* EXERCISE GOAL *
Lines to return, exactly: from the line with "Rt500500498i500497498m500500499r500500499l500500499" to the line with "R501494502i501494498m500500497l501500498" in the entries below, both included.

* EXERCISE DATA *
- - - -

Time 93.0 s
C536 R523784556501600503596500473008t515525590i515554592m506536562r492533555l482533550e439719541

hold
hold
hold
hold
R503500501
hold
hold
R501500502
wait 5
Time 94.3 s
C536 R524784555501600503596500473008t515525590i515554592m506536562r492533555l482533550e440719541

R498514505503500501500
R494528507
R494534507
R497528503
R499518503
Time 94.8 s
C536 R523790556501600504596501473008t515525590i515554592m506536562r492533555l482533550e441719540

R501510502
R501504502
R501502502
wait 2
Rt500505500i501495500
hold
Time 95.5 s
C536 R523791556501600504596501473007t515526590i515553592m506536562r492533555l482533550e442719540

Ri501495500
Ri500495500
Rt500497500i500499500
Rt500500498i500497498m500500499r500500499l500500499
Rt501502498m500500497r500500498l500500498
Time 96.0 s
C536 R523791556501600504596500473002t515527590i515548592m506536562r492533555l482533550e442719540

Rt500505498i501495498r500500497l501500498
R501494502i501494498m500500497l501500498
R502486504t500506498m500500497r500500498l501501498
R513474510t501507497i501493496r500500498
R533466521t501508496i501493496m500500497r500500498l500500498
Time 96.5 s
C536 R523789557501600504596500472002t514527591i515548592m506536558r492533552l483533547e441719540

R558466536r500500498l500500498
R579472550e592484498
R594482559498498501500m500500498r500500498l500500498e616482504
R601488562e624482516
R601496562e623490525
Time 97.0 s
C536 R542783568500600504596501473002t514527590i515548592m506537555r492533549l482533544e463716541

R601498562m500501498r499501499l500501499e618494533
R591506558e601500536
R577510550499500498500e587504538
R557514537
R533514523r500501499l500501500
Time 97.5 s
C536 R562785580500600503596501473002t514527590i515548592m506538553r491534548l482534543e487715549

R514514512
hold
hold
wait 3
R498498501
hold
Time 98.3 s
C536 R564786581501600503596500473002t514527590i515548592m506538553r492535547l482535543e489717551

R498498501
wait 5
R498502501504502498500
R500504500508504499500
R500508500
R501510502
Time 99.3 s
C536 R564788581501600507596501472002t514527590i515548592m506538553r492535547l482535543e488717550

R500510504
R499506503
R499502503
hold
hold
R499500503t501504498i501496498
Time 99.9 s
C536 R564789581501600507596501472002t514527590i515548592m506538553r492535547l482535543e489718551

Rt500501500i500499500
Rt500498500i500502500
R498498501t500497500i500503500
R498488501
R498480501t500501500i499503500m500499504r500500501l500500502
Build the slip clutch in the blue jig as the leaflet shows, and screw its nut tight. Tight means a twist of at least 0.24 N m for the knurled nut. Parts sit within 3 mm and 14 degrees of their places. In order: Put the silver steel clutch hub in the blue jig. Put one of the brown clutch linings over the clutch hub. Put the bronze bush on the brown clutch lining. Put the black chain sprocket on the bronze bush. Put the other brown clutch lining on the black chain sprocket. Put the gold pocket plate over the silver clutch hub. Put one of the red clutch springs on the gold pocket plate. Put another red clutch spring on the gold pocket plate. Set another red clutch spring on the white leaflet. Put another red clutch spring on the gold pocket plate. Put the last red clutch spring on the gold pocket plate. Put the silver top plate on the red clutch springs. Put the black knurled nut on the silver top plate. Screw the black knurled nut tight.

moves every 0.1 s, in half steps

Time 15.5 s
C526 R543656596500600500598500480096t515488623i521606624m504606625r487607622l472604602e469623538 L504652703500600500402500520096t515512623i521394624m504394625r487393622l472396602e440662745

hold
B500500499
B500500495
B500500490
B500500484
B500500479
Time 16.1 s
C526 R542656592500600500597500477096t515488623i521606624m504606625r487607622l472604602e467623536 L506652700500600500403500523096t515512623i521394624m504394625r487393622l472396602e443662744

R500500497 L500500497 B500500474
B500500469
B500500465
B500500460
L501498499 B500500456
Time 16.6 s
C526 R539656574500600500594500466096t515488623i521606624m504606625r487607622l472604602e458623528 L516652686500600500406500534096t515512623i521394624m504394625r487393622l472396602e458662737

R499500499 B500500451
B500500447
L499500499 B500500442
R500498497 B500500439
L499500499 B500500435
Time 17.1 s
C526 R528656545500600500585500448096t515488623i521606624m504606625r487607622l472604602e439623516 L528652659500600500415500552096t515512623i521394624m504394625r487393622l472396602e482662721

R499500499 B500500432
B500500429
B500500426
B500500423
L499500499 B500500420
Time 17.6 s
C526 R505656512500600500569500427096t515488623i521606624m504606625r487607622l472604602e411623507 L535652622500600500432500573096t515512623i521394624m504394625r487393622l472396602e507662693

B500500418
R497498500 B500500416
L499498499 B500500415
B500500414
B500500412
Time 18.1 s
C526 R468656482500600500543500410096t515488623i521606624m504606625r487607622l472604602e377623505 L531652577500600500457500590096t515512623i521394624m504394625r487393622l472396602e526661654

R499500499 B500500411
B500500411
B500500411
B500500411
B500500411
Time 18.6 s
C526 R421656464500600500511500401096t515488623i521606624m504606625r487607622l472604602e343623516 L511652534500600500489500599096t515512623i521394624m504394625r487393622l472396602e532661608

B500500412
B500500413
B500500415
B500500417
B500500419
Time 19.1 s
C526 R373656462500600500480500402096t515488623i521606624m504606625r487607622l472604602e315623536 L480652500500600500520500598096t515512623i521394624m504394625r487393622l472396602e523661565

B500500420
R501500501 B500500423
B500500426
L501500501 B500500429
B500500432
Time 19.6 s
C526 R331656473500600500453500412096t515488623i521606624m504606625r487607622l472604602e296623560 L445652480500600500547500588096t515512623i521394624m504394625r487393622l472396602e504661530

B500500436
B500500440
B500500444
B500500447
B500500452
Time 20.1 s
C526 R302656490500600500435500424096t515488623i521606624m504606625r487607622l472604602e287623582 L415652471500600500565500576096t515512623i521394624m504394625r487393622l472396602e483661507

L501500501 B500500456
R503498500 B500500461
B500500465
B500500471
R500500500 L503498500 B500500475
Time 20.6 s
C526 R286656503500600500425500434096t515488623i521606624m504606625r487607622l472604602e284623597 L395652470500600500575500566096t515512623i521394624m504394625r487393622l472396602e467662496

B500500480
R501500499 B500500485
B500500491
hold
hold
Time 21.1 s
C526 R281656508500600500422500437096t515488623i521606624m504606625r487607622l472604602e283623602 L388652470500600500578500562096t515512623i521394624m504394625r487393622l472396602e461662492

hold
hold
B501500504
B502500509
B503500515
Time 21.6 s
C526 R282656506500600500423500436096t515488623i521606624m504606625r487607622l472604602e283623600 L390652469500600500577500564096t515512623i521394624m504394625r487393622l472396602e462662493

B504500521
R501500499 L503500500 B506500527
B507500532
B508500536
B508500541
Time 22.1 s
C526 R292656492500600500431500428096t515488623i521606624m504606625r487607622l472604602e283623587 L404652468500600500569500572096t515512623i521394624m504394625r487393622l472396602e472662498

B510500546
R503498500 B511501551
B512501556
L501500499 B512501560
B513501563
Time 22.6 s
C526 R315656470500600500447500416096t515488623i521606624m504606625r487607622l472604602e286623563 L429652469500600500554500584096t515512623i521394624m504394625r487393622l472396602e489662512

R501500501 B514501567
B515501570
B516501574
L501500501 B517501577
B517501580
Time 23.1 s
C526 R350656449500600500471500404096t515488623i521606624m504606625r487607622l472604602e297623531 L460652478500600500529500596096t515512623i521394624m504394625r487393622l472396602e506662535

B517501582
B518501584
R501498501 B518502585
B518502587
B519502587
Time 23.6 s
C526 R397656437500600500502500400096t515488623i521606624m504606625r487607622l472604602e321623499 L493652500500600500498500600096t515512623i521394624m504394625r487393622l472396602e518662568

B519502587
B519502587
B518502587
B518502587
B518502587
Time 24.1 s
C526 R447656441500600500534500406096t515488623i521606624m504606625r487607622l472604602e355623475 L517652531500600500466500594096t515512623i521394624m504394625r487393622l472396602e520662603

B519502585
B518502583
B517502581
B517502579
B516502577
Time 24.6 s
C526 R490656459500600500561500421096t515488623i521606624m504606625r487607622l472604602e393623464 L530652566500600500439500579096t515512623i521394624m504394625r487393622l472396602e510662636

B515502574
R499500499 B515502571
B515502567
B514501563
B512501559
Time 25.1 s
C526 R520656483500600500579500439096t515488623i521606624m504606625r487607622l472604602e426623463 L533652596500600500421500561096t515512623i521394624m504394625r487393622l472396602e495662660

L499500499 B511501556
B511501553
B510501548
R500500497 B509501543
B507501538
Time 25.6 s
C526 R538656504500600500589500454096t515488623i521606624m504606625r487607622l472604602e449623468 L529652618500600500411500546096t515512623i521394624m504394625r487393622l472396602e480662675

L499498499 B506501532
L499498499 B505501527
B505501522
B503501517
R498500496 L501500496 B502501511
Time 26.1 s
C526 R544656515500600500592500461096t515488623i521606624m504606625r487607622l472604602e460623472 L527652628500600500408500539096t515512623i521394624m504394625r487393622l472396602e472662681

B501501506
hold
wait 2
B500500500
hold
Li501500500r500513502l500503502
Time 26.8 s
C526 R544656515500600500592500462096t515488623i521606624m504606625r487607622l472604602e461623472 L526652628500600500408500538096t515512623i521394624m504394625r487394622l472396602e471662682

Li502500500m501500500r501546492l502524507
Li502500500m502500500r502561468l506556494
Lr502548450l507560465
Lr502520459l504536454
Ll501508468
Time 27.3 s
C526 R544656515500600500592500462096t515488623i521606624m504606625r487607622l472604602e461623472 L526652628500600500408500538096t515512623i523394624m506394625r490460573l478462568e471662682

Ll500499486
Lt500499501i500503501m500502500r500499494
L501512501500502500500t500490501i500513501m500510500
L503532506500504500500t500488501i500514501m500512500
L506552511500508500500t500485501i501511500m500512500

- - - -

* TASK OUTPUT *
Rt500500498i500497498m500500499r500500499l500500499
Rt501502498m500500497r500500498l500500498
Time 96.0 s
C536 R523791556501600504596500473002t515527590i515548592m506536562r492533555l482533550e442719540

Rt500505498i501495498r500500497l501500498
R501494502i501494498m500500497l501500498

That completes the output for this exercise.